DoctorPepper writes "A ham radio operator in New London, North Carolina correctly copied an 80 meter CW beacon in Wappingers Falls, New York, a distance of 546.8 miles. The kicker is, the beacon station, an Elecraft K1, was putting out 40.6 uW (40.6 millionths of a Watt) -- which works out to 13,467,980 miles per watt!"

23 of 403 comments (clear)

  1. Even when it's horribly outmoded... by fussili · · Score: 5, Interesting

    Ham Radio continues to excite. I think there's something romantic about it that draws geeks towards its coils - how else do you explain the way it has enthralled so many in its history? The venerable Woz is one. Can anyone else recall any Ham Radio enthusiasts who went onto bigger things in Tech?

    1. Re:Even when it's horribly outmoded... by Anonymous Coward · · Score: 2, Interesting

      Ask the people in Thailand how 'outmoded' ham radio is.
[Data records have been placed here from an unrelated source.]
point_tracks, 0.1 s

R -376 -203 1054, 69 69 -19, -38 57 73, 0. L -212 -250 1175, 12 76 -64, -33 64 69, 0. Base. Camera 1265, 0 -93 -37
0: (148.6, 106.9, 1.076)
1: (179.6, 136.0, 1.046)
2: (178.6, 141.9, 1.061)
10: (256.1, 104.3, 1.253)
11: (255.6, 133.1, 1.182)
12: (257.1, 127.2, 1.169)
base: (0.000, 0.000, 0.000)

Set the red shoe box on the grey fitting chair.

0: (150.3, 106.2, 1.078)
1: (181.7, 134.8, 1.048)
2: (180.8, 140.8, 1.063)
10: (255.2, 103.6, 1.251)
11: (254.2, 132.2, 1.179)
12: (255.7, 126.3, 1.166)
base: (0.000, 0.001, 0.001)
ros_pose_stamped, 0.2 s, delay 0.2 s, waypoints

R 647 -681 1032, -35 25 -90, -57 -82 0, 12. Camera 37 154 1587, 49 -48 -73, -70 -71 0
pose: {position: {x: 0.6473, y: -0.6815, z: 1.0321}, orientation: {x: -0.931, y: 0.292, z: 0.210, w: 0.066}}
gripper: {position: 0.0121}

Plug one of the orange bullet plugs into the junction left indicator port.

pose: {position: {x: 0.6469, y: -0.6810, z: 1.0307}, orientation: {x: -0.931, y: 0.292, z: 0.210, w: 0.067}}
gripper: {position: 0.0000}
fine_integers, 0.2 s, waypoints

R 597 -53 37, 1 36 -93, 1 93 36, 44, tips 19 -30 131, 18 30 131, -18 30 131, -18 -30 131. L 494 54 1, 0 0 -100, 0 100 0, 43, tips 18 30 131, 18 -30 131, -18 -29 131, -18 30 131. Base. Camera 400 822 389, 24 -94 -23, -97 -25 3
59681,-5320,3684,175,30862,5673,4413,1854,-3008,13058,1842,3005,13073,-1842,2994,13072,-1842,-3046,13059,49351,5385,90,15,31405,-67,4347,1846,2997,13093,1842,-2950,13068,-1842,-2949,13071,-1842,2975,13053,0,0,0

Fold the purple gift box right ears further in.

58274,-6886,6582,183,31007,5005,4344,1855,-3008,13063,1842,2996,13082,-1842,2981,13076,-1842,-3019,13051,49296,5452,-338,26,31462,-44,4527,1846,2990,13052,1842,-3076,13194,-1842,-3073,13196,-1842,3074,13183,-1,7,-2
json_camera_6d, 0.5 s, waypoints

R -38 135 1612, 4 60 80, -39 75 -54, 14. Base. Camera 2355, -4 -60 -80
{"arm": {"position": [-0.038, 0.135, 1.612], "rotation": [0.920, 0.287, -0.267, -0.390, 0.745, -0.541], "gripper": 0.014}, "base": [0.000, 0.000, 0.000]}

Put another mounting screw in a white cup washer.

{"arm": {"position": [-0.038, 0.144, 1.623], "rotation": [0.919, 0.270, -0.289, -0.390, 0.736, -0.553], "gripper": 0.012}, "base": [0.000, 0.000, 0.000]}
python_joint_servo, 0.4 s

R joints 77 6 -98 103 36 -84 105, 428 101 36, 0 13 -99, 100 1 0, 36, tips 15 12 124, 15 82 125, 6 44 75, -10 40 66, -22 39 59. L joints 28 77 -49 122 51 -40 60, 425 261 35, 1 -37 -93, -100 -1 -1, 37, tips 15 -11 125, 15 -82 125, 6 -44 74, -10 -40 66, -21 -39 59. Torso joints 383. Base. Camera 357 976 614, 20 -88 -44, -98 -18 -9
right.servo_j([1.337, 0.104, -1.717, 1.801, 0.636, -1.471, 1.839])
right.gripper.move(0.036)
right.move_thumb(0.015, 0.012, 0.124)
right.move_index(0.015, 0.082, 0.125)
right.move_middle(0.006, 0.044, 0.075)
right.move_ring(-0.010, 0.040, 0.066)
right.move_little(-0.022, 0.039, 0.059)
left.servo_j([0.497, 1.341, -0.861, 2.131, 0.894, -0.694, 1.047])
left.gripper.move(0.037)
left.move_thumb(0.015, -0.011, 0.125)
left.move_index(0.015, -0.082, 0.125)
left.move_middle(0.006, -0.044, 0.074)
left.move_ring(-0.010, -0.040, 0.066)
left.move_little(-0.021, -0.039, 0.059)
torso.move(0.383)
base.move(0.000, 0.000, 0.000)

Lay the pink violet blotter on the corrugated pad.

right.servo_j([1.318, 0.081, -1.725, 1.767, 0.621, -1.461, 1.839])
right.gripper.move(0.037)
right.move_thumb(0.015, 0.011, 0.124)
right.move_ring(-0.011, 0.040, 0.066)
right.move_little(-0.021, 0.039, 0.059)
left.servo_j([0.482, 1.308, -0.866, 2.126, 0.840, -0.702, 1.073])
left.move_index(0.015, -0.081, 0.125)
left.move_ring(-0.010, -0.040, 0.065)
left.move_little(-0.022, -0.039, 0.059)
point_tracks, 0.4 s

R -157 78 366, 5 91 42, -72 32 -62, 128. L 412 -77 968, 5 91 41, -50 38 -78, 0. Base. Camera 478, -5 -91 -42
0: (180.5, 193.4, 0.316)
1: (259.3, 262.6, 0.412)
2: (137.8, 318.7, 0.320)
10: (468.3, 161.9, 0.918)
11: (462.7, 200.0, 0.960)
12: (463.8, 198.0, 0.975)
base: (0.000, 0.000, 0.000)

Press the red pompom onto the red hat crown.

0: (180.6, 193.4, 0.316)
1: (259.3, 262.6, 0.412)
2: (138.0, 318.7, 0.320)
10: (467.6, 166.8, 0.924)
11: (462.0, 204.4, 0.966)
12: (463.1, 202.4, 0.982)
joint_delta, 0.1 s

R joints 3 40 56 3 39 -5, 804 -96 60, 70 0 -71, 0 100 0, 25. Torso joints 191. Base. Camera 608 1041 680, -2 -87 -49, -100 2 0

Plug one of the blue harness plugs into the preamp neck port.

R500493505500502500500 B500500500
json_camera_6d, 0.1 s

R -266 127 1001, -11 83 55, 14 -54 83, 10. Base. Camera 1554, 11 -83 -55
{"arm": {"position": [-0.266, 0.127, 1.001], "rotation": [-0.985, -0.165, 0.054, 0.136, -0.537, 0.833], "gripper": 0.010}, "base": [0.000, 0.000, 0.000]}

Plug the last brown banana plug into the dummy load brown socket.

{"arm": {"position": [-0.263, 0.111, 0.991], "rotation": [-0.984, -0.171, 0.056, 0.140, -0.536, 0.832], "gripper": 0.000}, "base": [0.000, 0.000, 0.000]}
    2. Re:Even when it's horribly outmoded... by deglr6328 · · Score: 5, Interesting

      This wattage/mile efficiency thing is always a neat trick. I doubt however, that anyone can beat what must be a record of some sort: the detection of the 10 watt (mostly) non-directional radio transmitter atop the Huygens probe while falling into the atmosphere of Titan by the Very Long Baseline Array when nearly 1 billion miles away. A feat expected to be achieved next week. The power collected by one of the 70 meter dishes on earth will be comparable to what was detected from the feeble low gain antenna on the Galileo Jupiter probe. This power is in the ZEPTOWATT range. (zeptowatt)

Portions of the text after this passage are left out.